Am 22.07.2022 um 18:20 schrieb Riccardo (Jack) Lucchetti:
On Fri, 22 Jul 2022, Sven Schreiber wrote:
> (See here: https://www.stata.com/manuals13/rivregress.pdf, p.12 -
> specifically, "X_1'X_1, X'X, X'y, y'y, Z'Z, Z'X, and
Z'y are replaced
> with [always a D in the middle]", where D is a diagonal matrix with
> normalized weights.)
>
> So isn't this the same as multiplying everything (X_1, X_2, Y, y; in
> Stata's notation) with the square roots of the normalized weights and
> then doing standard IV? Just like WLS amounts to multiplying everything
> with the root of the weight and then running OLS.
>
> Yes, R2 has to be treated specially, but the rest?
Since you mentioned Stata, I thought I'd try a little numerical
experiment on my earlier conjecture, and, surprisingly enough, it
appears that I was right: if you run 2-step estimation substituing wls
for ols, the coefficient estimates are exactly spot-on.
I believe this is basically
one part of the point I'm trying to make.
The standard error, however are not.
And this strikes me as the standard result when you run IV explicitly in
two stages, that you would need to adjust the second stage in that respect.
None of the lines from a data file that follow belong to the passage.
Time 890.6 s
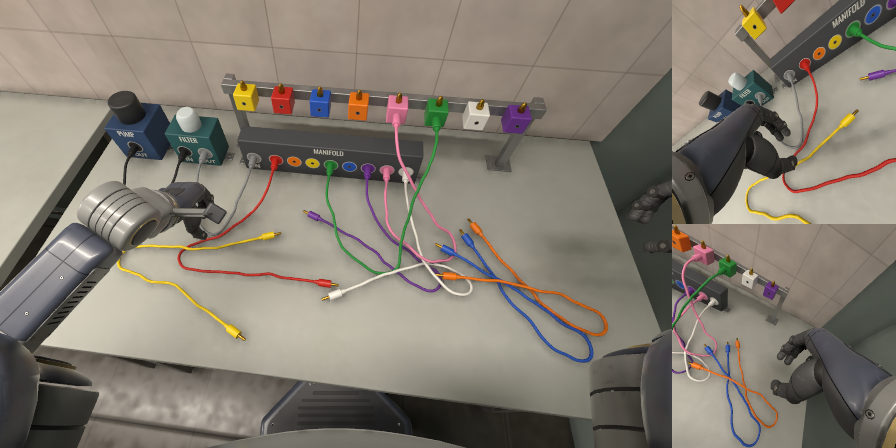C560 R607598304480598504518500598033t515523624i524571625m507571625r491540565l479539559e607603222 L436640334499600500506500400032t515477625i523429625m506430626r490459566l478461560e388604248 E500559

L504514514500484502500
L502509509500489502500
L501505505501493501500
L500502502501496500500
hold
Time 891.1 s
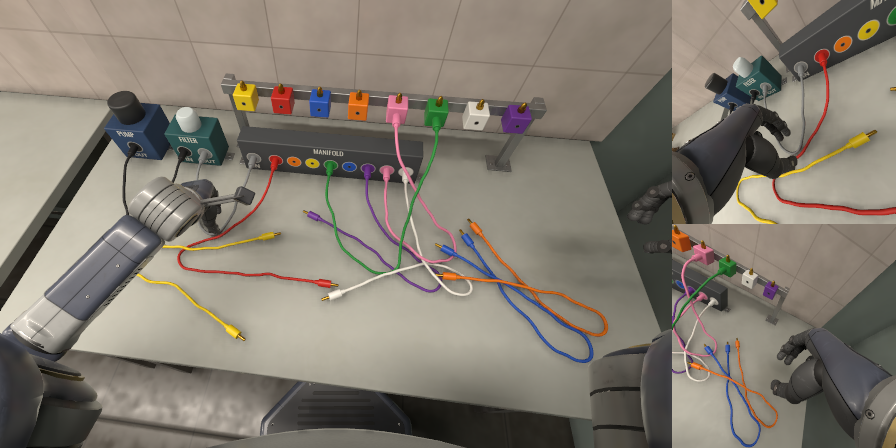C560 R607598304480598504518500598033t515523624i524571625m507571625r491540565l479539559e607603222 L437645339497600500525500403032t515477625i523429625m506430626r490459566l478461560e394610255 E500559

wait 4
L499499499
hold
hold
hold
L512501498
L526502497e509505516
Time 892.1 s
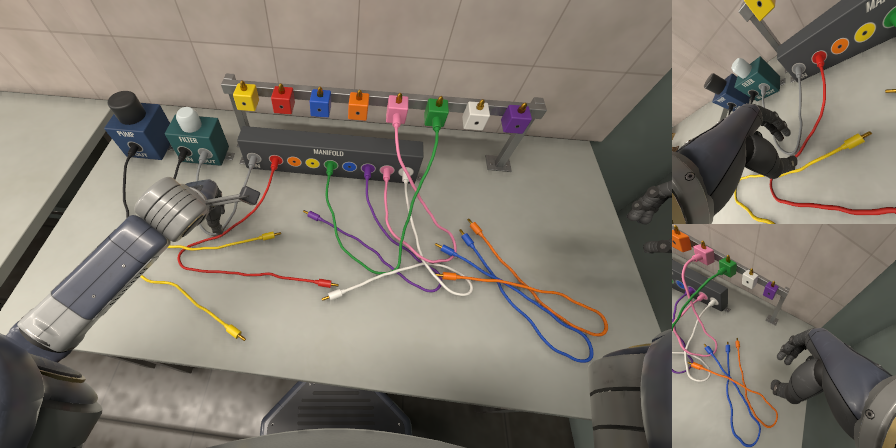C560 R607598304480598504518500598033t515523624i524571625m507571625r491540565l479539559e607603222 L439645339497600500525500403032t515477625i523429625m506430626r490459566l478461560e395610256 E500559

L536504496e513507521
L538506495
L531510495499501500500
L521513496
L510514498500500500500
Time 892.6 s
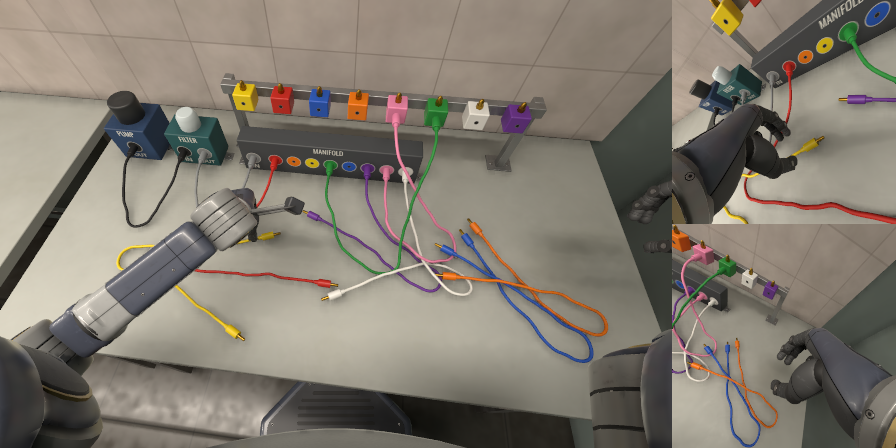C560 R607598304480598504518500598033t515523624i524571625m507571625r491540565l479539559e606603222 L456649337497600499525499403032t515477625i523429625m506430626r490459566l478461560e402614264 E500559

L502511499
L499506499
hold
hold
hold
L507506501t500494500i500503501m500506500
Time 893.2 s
Here's in hansl form what I have in mind:
<hansl-add-to-Jacks-script>
# just weight everything
series w_factor = sqrt(wt / mean(wt))
loop foreach i const y x z1 z2
series $i_w = w_factor * $i
endloop
list Xw = const_w x_w
list Zw = const_w z1_w z2_w
tsls y_w Xw ; Zw --no-tests
</hansl-add-to-Jacks-script>
The coefficients agree exactly with those from your function.
Now, I haven't cross-checked the standard errors there with Stata or
anything. I tend to think they should be right, but I'm not certain.
Maybe you could have another look.
thanks
sven